You mention that you're calling fetchrow_hashref, which suggests you're using DBI. If this is the case, you should consider de-duping in your SQL SELECT statement rather than in your Perl code. The SQL dialect you're using might have a DISTINCT parameter that can be passed to SELECT.

If you find yourself writing Perl code to filter the results of a SQL query, it's usually a sign that the SQL query could be improved.

Comment on Re: Dulpicate data? is it worth de-duping?
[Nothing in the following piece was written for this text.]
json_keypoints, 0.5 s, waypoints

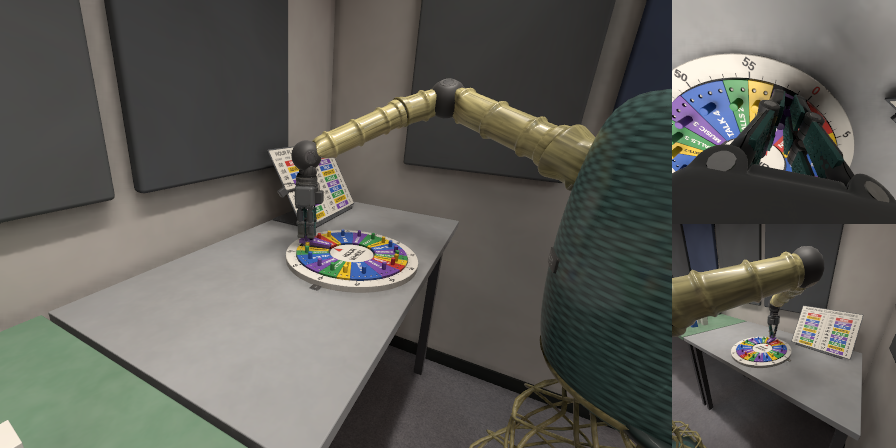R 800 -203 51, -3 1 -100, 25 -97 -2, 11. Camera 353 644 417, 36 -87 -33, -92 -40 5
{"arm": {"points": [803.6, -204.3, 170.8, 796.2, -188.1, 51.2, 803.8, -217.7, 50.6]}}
Select or Download Code

Replies are listed 'Best First'.
Re: Re: Dulpicate data? is it worth de-duping? by Ryszard (Priest) on Mar 14, 2002 at 12:40 UTC
Thanks for the thought, however the problem more along the lines of restructuring the data (which is pretty easy), but then should I de-dupe it? I'm begining to think its a trade off between purity and efficiency. I personally like the purity option, however I also like to try squeeze cycles out of my code (to the best of my limited knowledge). I'm torn! what do I do? ;-)	[reply]
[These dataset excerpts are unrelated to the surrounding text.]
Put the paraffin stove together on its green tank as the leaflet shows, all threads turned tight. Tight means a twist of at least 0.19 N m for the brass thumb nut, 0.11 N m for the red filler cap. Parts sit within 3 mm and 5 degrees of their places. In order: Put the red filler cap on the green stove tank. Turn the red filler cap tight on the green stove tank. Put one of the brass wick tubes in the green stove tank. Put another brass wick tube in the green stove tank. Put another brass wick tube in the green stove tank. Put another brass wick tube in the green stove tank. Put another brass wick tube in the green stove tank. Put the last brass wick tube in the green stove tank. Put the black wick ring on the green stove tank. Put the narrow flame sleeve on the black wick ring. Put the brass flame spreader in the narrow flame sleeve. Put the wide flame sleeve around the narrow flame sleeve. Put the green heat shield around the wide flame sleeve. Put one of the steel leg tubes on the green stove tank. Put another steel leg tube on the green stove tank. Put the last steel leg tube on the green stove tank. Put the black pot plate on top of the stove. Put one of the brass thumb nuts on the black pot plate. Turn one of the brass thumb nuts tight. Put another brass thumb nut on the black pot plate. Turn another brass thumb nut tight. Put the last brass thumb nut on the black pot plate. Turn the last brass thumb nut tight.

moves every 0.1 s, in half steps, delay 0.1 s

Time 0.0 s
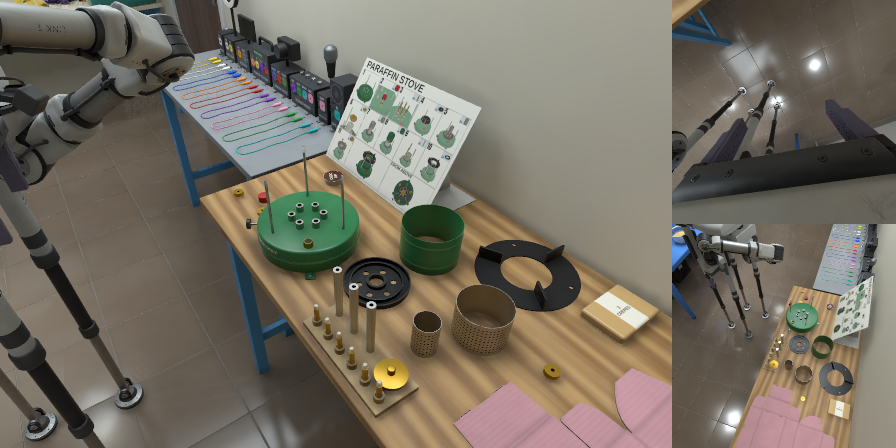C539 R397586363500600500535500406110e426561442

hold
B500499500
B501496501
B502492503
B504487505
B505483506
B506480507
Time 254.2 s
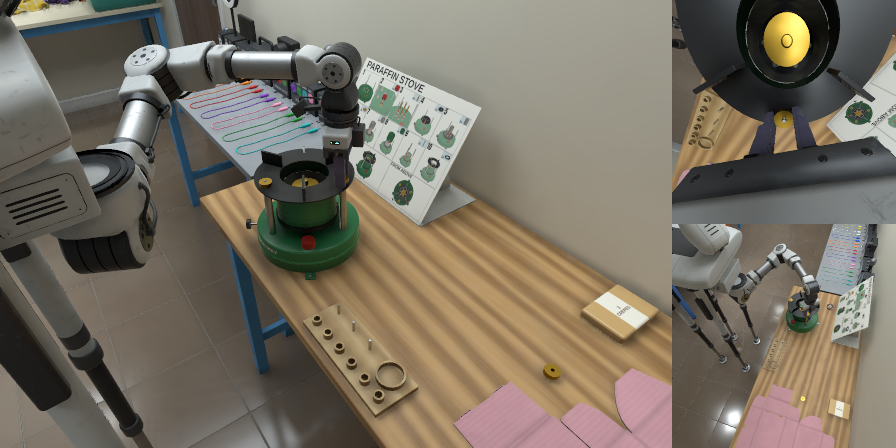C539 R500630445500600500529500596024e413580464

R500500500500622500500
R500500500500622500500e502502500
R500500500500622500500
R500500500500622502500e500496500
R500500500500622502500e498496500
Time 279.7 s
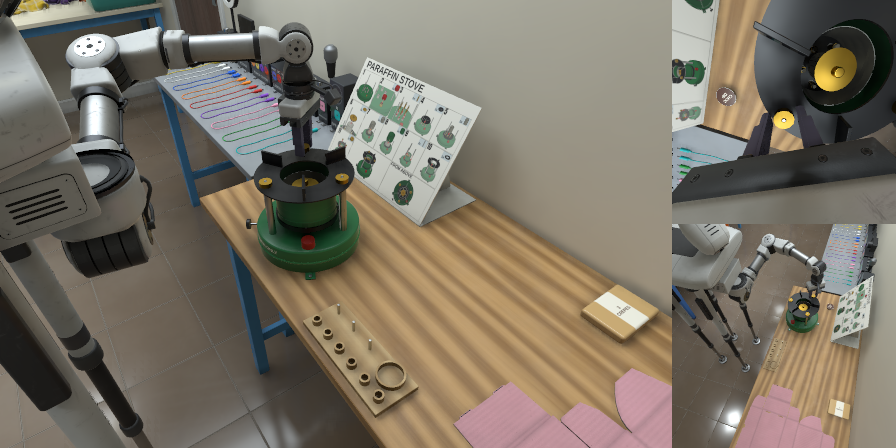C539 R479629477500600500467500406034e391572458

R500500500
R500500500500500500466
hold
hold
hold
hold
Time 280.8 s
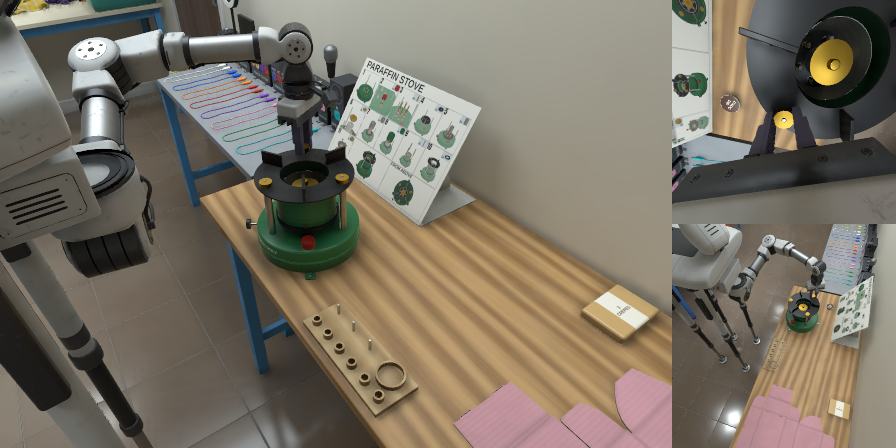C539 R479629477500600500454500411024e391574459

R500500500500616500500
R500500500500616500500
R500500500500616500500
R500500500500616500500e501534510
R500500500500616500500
Re: Re: Re: Dulpicate data? is it worth de-duping? by tjh (Curate) on Mar 14, 2002 at 15:25 UTC
I vote for: De-duping the existing data, Discovering how dupe data got in there in the first place, and, Debugging discoveries from #2 so it never happens again. Depending on your application now, and in the future, duplicate records could become a real nightmare. It sounds like you have reasoned it through and the dupes don't represent a problem, so maybe I'm off base. But after having a problem with 100,000+ dupe transactions getting dumped into a multi-client ecommerce database by renegade code from a know-it-all coder after an unscripted production install... I guess I have issues....	[reply]
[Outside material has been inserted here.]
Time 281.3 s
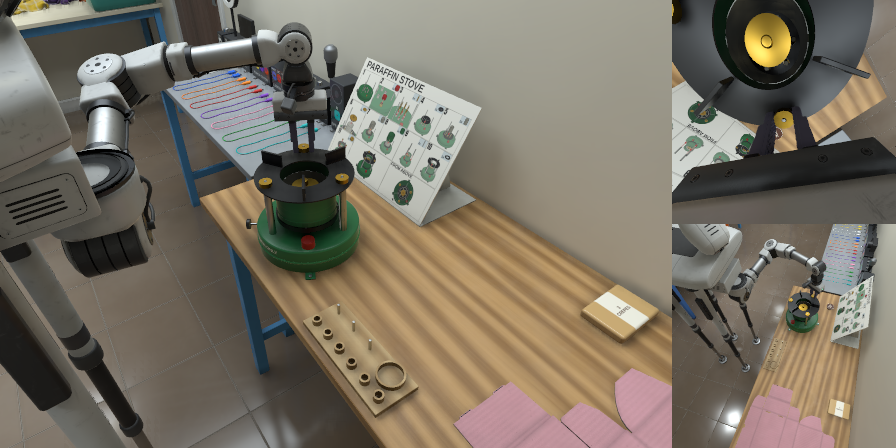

Re: Re: Re: Re: Dulpicate data? is it worth de-duping? by mpeppler (Vicar) on Mar 14, 2002 at 23:46 UTC
Ouch! Removing duplicates from a SQL database is always a fun exercise... I had the dubious pleasure last year, when I discovered that a table on the production system didn't have a unique index on one of the keys, which led to duplicates there, and ultimately, because this was a mapping table for userId values between two systems, to generating duplicate user records. Michael	[reply]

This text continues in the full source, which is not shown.